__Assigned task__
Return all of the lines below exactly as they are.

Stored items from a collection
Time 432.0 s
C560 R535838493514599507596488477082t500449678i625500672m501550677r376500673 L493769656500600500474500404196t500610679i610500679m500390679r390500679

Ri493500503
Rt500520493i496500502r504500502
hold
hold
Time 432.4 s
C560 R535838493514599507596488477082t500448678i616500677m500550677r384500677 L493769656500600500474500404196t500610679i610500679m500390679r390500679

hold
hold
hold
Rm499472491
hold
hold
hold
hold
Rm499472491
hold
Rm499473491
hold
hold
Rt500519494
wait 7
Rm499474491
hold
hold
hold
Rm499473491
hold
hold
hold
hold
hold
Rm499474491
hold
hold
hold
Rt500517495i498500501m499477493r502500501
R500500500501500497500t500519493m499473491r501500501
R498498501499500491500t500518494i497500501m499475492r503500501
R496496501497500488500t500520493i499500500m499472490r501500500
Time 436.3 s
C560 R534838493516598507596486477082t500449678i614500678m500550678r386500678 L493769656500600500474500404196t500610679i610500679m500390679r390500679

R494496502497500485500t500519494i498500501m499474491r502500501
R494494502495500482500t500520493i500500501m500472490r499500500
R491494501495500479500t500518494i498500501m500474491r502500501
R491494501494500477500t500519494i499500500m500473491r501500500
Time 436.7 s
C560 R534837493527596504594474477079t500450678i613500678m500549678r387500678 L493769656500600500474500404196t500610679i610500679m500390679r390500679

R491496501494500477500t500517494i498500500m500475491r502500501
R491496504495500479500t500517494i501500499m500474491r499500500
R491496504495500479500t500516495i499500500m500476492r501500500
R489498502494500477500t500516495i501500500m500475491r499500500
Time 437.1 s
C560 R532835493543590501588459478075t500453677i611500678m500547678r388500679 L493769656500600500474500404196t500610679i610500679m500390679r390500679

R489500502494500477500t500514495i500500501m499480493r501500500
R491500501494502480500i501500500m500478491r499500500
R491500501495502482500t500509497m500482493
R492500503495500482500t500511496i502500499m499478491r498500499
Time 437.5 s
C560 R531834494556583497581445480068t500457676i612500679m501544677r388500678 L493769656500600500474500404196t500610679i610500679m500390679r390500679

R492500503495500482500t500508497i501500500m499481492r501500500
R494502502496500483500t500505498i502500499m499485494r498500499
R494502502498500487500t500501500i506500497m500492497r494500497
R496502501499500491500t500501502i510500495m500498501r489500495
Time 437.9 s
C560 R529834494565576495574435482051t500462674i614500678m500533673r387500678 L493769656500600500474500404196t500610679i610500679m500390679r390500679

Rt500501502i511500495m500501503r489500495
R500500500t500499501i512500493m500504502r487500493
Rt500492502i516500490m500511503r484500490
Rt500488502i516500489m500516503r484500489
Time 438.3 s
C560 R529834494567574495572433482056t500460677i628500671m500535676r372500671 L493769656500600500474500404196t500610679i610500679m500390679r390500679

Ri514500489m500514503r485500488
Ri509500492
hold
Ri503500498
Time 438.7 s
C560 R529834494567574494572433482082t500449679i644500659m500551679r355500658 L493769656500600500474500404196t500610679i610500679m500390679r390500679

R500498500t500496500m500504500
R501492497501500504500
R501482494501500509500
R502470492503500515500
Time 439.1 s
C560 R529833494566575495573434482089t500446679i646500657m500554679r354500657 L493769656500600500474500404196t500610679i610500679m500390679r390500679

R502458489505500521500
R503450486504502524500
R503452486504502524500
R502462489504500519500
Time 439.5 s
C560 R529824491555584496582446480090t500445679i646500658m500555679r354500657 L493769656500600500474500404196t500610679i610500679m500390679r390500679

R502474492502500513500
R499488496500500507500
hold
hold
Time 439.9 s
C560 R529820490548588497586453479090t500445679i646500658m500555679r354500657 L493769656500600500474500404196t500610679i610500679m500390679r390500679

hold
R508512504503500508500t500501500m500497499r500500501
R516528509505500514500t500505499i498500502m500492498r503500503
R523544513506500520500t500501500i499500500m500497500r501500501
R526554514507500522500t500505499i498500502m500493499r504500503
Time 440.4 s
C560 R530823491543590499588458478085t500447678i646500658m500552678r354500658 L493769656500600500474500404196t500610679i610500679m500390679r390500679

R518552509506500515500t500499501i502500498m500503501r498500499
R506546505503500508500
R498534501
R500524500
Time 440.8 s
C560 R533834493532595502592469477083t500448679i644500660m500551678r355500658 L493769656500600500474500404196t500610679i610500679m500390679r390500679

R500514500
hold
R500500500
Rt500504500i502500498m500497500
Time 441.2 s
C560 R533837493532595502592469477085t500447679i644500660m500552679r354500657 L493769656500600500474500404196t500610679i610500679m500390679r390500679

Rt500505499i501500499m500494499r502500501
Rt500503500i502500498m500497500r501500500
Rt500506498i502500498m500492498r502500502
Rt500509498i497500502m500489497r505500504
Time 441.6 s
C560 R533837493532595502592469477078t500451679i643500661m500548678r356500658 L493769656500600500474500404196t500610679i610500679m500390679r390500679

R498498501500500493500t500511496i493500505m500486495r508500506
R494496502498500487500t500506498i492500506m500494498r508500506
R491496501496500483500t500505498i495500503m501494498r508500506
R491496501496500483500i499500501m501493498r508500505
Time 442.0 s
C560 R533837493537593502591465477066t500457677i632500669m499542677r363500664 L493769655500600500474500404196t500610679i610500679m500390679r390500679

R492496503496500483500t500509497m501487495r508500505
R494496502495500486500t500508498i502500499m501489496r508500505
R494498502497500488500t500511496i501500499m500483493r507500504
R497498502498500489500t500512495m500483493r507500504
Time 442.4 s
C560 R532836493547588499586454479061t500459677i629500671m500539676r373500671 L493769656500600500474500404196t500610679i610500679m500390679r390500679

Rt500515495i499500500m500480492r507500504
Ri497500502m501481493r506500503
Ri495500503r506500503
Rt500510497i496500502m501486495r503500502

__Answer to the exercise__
Time 432.0 s
C560 R535838493514599507596488477082t500449678i625500672m501550677r376500673 L493769656500600500474500404196t500610679i610500679m500390679r390500679

Ri493500503
Rt500520493i496500502r504500502
hold
hold
Time 432.4 s
C560 R535838493514599507596488477082t500448678i616500677m500550677r384500677 L493769656500600500474500404196t500610679i610500679m500390679r390500679

hold
hold
hold
Rm499472491
hold
hold
hold
hold
Rm499472491
hold
Rm499473491
hold
hold
Rt500519494
wait 7
Rm499474491
hold
hold
hold
Rm499473491
hold
hold
hold
hold
hold
Rm499474491
hold
hold
hold
Rt500517495i498500501m499477493r502500501
R500500500501500497500t500519493m499473491r501500501
R498498501499500491500t500518494i497500501m499475492r503500501
R496496501497500488500t500520493i499500500m499472490r501500500
Time 436.3 s
C560 R534838493516598507596486477082t500449678i614500678m500550678r386500678 L493769656500600500474500404196t500610679i610500679m500390679r390500679

R494496502497500485500t500519494i498500501m499474491r502500501
R494494502495500482500t500520493i500500501m500472490r499500500
R491494501495500479500t500518494i498500501m500474491r502500501
R491494501494500477500t500519494i499500500m500473491r501500500
Time 436.7 s
C560 R534837493527596504594474477079t500450678i613500678m500549678r387500678 L493769656500600500474500404196t500610679i610500679m500390679r390500679

R491496501494500477500t500517494i498500500m500475491r502500501
R491496504495500479500t500517494i501500499m500474491r499500500
R491496504495500479500t500516495i499500500m500476492r501500500
R489498502494500477500t500516495i501500500m500475491r499500500
Time 437.1 s
C560 R532835493543590501588459478075t500453677i611500678m500547678r388500679 L493769656500600500474500404196t500610679i610500679m500390679r390500679

R489500502494500477500t500514495i500500501m499480493r501500500
R491500501494502480500i501500500m500478491r499500500
R491500501495502482500t500509497m500482493
R492500503495500482500t500511496i502500499m499478491r498500499
Time 437.5 s
C560 R531834494556583497581445480068t500457676i612500679m501544677r388500678 L493769656500600500474500404196t500610679i610500679m500390679r390500679

R492500503495500482500t500508497i501500500m499481492r501500500
R494502502496500483500t500505498i502500499m499485494r498500499
R494502502498500487500t500501500i506500497m500492497r494500497
R496502501499500491500t500501502i510500495m500498501r489500495
Time 437.9 s
C560 R529834494565576495574435482051t500462674i614500678m500533673r387500678 L493769656500600500474500404196t500610679i610500679m500390679r390500679

Rt500501502i511500495m500501503r489500495
R500500500t500499501i512500493m500504502r487500493
Rt500492502i516500490m500511503r484500490
Rt500488502i516500489m500516503r484500489
Time 438.3 s
C560 R529834494567574495572433482056t500460677i628500671m500535676r372500671 L493769656500600500474500404196t500610679i610500679m500390679r390500679

Ri514500489m500514503r485500488
Ri509500492
hold
Ri503500498
Time 438.7 s
C560 R529834494567574494572433482082t500449679i644500659m500551679r355500658 L493769656500600500474500404196t500610679i610500679m500390679r390500679

R500498500t500496500m500504500
R501492497501500504500
R501482494501500509500
R502470492503500515500
Time 439.1 s
C560 R529833494566575495573434482089t500446679i646500657m500554679r354500657 L493769656500600500474500404196t500610679i610500679m500390679r390500679

R502458489505500521500
R503450486504502524500
R503452486504502524500
R502462489504500519500
Time 439.5 s
C560 R529824491555584496582446480090t500445679i646500658m500555679r354500657 L493769656500600500474500404196t500610679i610500679m500390679r390500679

R502474492502500513500
R499488496500500507500
hold
hold
Time 439.9 s
C560 R529820490548588497586453479090t500445679i646500658m500555679r354500657 L493769656500600500474500404196t500610679i610500679m500390679r390500679

hold
R508512504503500508500t500501500m500497499r500500501
R516528509505500514500t500505499i498500502m500492498r503500503
R523544513506500520500t500501500i499500500m500497500r501500501
R526554514507500522500t500505499i498500502m500493499r504500503
Time 440.4 s
C560 R530823491543590499588458478085t500447678i646500658m500552678r354500658 L493769656500600500474500404196t500610679i610500679m500390679r390500679

R518552509506500515500t500499501i502500498m500503501r498500499
R506546505503500508500
R498534501
R500524500
Time 440.8 s
C560 R533834493532595502592469477083t500448679i644500660m500551678r355500658 L493769656500600500474500404196t500610679i610500679m500390679r390500679

R500514500
hold
R500500500
Rt500504500i502500498m500497500
Time 441.2 s
C560 R533837493532595502592469477085t500447679i644500660m500552679r354500657 L493769656500600500474500404196t500610679i610500679m500390679r390500679

Rt500505499i501500499m500494499r502500501
Rt500503500i502500498m500497500r501500500
Rt500506498i502500498m500492498r502500502
Rt500509498i497500502m500489497r505500504
Time 441.6 s
C560 R533837493532595502592469477078t500451679i643500661m500548678r356500658 L493769656500600500474500404196t500610679i610500679m500390679r390500679

R498498501500500493500t500511496i493500505m500486495r508500506
R494496502498500487500t500506498i492500506m500494498r508500506
R491496501496500483500t500505498i495500503m501494498r508500506
R491496501496500483500i499500501m501493498r508500505
Time 442.0 s
C560 R533837493537593502591465477066t500457677i632500669m499542677r363500664 L493769655500600500474500404196t500610679i610500679m500390679r390500679

R492496503496500483500t500509497m501487495r508500505
R494496502495500486500t500508498i502500499m501489496r508500505
R494498502497500488500t500511496i501500499m500483493r507500504
R497498502498500489500t500512495m500483493r507500504
Time 442.4 s
C560 R532836493547588499586454479061t500459677i629500671m500539676r373500671 L493769656500600500474500404196t500610679i610500679m500390679r390500679

Rt500515495i499500500m500480492r507500504
Ri497500502m501481493r506500503
Ri495500503r506500503
Rt500510497i496500502m501486495r503500502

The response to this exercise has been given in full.